I would way rather Zig keep learning and keep changing, keep making new and better. Than to have it try to appease those who are too conservative for the project, unwilling to accept change and improvement, people focused on stability. It takes a lot of learning to make really good systems, to play with fit and finish. Zig is doing the good work. Imo we ought be thankful.

Cloudef - a day ago

I like that zig takes freestanding target seriously. And seems like 0.16 becomes even better for freestanding code reusability.

khalic - 2 days ago

Haven’t looked into MacOS internals for a while, happy to see they stuck to GCD, great middle ground for parallelisation

bastawhiz - a day ago

I'm not a zig fan myself, but I'm glad to see a substantial project with momentum and vision moving ahead. It's not languishing. It's trying interesting new things. It's striving for incremental gains consistently over time.

There's a lot of hate in these comments. Nobody is forcing you to use Zig and it's not trying to be "done" right now. And in fact, if the only thing they were focusing on was putting a bow on the project to call it "1.0", it probably wouldn't achieve any of it's long term goals of being a mainstream systems programming language. If it takes another five years or fifteen, as long as the project moves forward with the same energy, it's going to be fine.
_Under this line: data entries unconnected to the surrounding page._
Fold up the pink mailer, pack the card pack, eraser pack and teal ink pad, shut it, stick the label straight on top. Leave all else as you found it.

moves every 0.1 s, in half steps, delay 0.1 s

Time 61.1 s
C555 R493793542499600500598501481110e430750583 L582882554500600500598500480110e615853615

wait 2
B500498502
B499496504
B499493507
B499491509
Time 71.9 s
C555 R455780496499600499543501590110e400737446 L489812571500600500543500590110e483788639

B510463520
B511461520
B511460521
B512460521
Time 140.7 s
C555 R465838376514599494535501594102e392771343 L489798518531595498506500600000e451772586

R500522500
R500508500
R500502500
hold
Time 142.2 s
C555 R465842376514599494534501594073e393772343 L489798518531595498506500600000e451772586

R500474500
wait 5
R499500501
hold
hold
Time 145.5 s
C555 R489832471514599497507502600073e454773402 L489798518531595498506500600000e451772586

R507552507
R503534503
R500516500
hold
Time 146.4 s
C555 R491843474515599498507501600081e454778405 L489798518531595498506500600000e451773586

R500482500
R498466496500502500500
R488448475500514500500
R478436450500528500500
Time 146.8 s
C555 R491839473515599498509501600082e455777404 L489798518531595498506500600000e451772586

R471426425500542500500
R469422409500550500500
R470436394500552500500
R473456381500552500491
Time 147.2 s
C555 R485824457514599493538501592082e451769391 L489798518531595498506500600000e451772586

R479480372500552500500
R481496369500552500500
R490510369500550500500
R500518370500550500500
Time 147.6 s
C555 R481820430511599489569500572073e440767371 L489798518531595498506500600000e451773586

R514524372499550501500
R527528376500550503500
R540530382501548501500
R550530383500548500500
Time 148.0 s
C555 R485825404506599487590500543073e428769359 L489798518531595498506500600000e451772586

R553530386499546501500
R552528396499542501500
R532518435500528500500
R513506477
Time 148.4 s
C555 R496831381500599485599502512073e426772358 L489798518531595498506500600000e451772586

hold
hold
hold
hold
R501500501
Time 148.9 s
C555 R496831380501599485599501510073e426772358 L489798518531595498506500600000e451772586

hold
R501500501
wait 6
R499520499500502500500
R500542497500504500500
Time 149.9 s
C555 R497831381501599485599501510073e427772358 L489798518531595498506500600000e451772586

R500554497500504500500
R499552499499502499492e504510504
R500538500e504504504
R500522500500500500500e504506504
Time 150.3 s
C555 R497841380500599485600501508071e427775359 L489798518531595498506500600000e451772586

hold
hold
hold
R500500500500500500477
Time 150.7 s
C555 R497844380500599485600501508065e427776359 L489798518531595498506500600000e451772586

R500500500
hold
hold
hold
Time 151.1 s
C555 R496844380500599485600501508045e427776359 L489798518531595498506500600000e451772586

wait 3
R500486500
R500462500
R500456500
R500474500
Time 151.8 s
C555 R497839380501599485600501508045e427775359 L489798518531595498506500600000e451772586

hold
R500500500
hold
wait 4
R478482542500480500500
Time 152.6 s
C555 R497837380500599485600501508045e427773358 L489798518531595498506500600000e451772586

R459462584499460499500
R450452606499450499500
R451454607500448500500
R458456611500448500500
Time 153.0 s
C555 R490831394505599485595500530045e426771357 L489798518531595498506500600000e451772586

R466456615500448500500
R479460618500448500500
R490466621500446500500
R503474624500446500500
For a fairly small project that's largely one dude, this is far more than most of us have or could hope to ever achieve ourselves. Give the people putting in the work credit where credit is due.

janlucien - 14 hours ago

[dead]

BrouteMinou - 2 days ago

I feel like it's worthless to keep up with Zig until they reach 1.0.

That thing, right here, is probably going to be rewritten 5 times and what not.

If you are actively using Zig (for some reasons?), I guess it's a great news, but for the Grand Majority of the devs in here, it's like an announcement that it's raining in Kuldîga...

So m'yeah. I was following Zig for a while, but I just don't think I am going to see a 1.0 release in my lifetime.